You know all the stuff to do darlinggirl.

Sometimes its good to know *why* we do something, but it doesnt always change our behavior.  For me, sometimes I just had to learn that its okay to feel ****ty about things, be sad, be mad, feel helpless.  I have to remind myself what I REALLY REALLY REALLY REALLY WANT, sometimes it helps, sometimes I just am mad, sad, ****ty, lonely,  helpless, feel bingey.

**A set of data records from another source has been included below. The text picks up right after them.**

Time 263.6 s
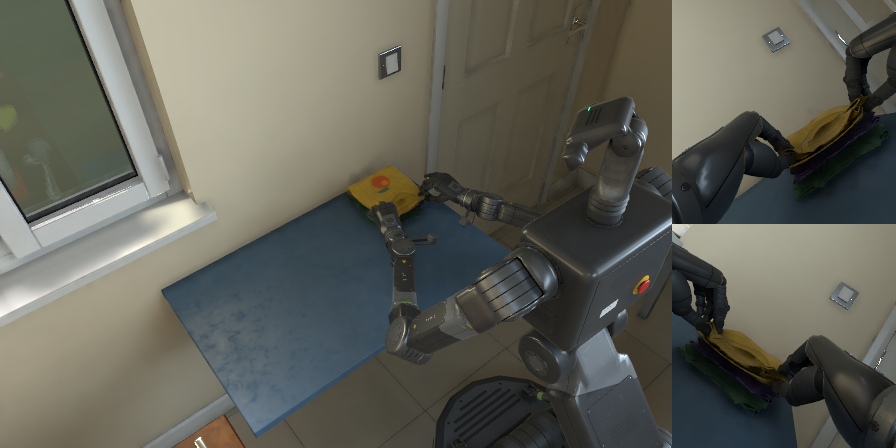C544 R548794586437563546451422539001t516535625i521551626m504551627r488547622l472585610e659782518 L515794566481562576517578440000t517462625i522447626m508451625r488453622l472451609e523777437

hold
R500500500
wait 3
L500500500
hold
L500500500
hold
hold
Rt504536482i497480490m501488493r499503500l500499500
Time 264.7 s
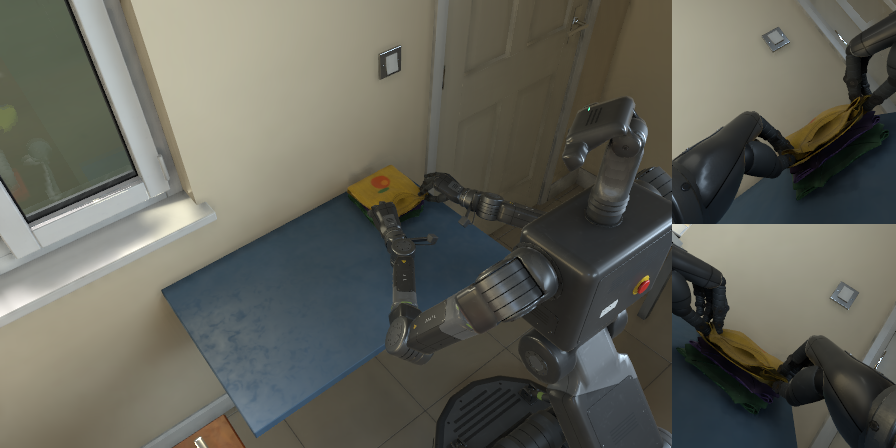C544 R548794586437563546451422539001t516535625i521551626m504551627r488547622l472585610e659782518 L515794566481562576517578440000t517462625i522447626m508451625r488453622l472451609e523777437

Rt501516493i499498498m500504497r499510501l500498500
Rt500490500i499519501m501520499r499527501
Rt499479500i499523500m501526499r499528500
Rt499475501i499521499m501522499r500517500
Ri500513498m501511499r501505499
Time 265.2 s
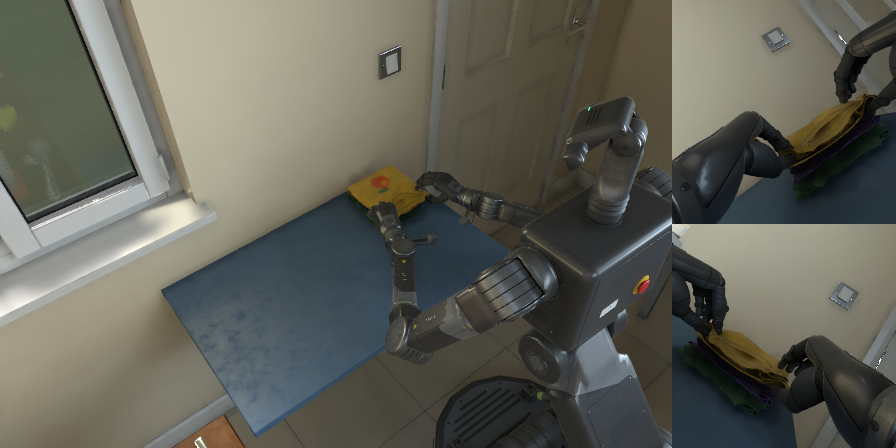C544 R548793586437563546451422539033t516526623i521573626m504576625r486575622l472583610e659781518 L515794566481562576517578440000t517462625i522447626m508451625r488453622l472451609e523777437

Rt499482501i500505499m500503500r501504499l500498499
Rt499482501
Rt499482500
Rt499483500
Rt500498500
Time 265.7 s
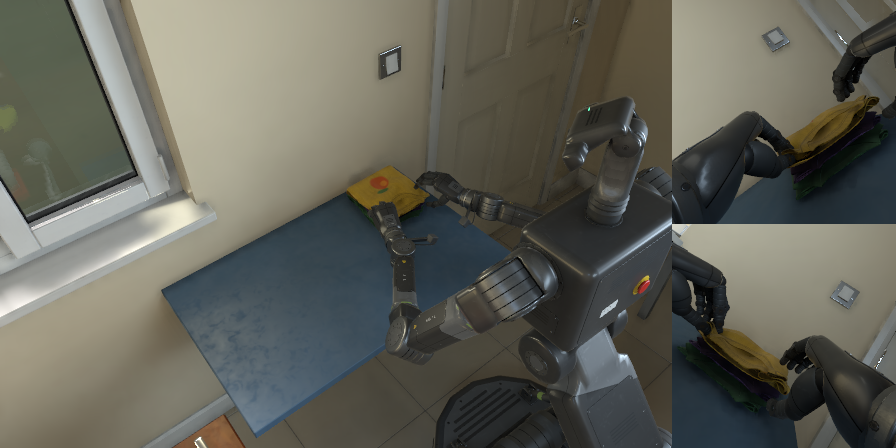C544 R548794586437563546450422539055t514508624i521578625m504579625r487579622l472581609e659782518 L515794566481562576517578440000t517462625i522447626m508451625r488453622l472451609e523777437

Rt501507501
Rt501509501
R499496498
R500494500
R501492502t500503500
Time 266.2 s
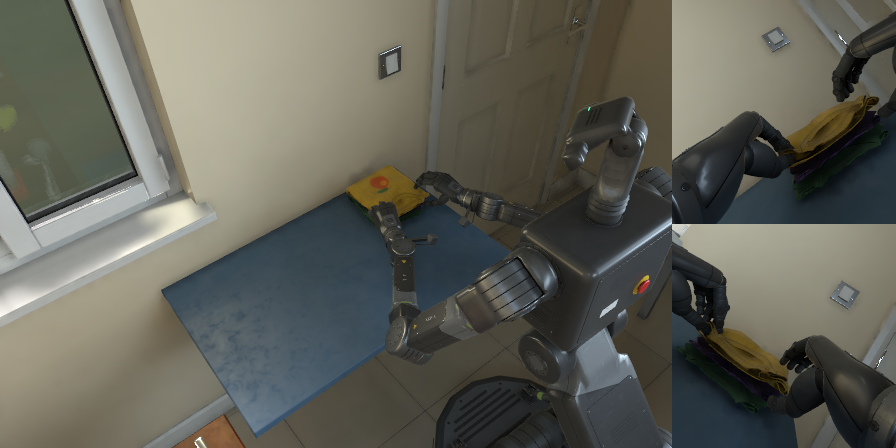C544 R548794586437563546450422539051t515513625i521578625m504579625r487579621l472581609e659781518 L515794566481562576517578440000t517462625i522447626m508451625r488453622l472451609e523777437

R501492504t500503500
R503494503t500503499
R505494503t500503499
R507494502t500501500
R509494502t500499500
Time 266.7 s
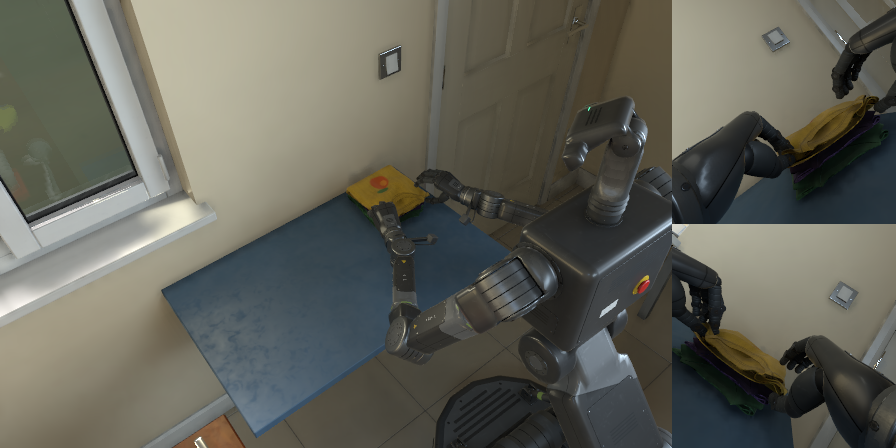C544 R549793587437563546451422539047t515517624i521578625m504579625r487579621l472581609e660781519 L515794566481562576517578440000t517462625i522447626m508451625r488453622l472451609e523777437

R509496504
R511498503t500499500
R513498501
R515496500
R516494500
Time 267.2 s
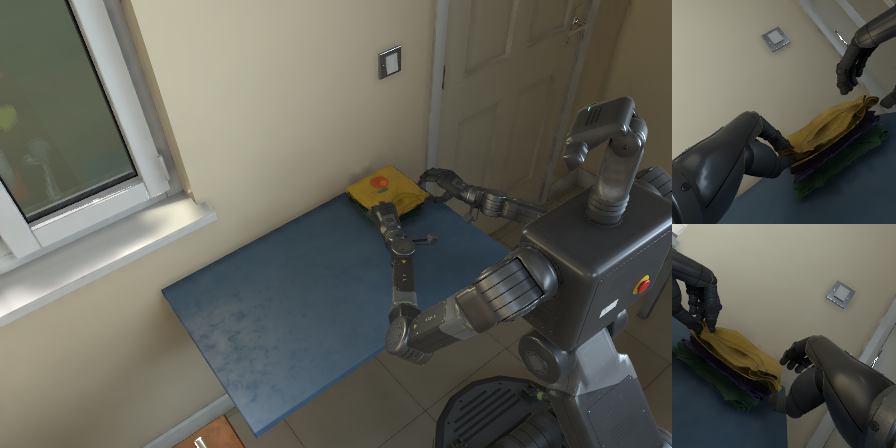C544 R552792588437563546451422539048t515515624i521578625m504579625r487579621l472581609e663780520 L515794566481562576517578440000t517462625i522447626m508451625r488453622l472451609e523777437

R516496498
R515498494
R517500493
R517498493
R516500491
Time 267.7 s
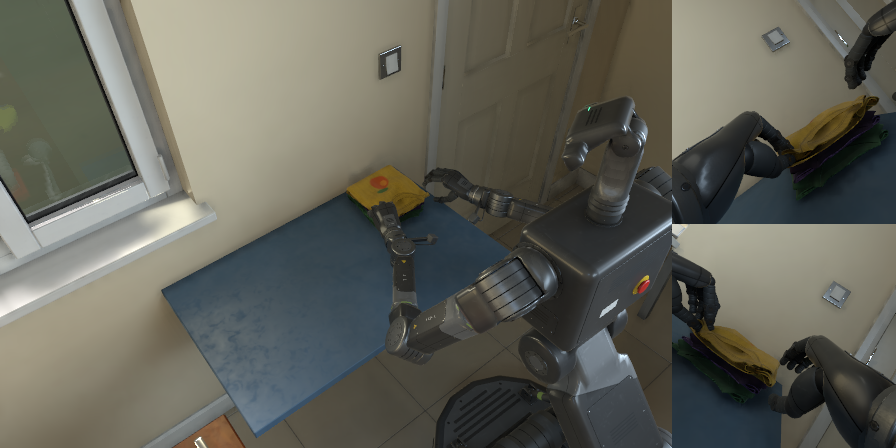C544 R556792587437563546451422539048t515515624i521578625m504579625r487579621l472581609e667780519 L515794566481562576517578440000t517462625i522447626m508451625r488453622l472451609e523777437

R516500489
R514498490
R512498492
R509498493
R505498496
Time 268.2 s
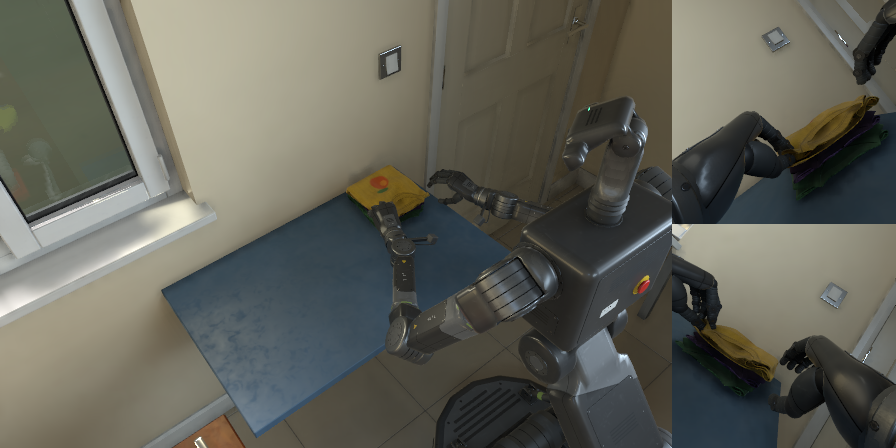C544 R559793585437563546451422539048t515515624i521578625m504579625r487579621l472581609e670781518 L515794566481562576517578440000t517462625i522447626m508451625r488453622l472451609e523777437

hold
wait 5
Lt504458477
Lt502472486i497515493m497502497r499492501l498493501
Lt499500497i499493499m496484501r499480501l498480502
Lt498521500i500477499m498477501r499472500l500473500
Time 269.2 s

For me too, I cant **** myself about bringing home goodies for anybody, cuz I know its just for me, and i work really hard to just tell me the truth about that kind of stuff, no more lying to me about stuff I *know* I am lying about.

I am sorry that you have such a huge burden girlie.  I hope you and your husband both heal up well and quickly so yall can get back to your healthy, happy selves.

Also, structure saves my ass more times than not.  And in the post before this - what you have said is - you are now following a structured dealio and it is helping you feel safe.  The whole "structure trumps willpower" thing is part of what I blab about all the time.  I *knew* I needed it from the get go, and I think sometimes other folks do not think they need it until they get squeezed (it being strategy, not necessarily this paticular strategy).

Anyway - this is THE BOOK, not a link to where to buy or a blurb, but THE BOOK, with the exception of the diet part, which for me is too carby anyway.  But - cruise through here too, when you are feeling anxty an maybe there are things in here that will be helpful for you!

http://books.google.com/books?id=Nl2bfrlGW4AC&lpg=PR1&ots=Fr kuEEWBTi&dq=%22thin%20commandments%22&pg=PR4#v=onepage&q&f=f alse

Much love, girlie.
summer24
on 5/25/11 2:34 am

Thanks B,
You are so right about structure.  And I will definitley get the book.  it's the only book that I don't have, I think.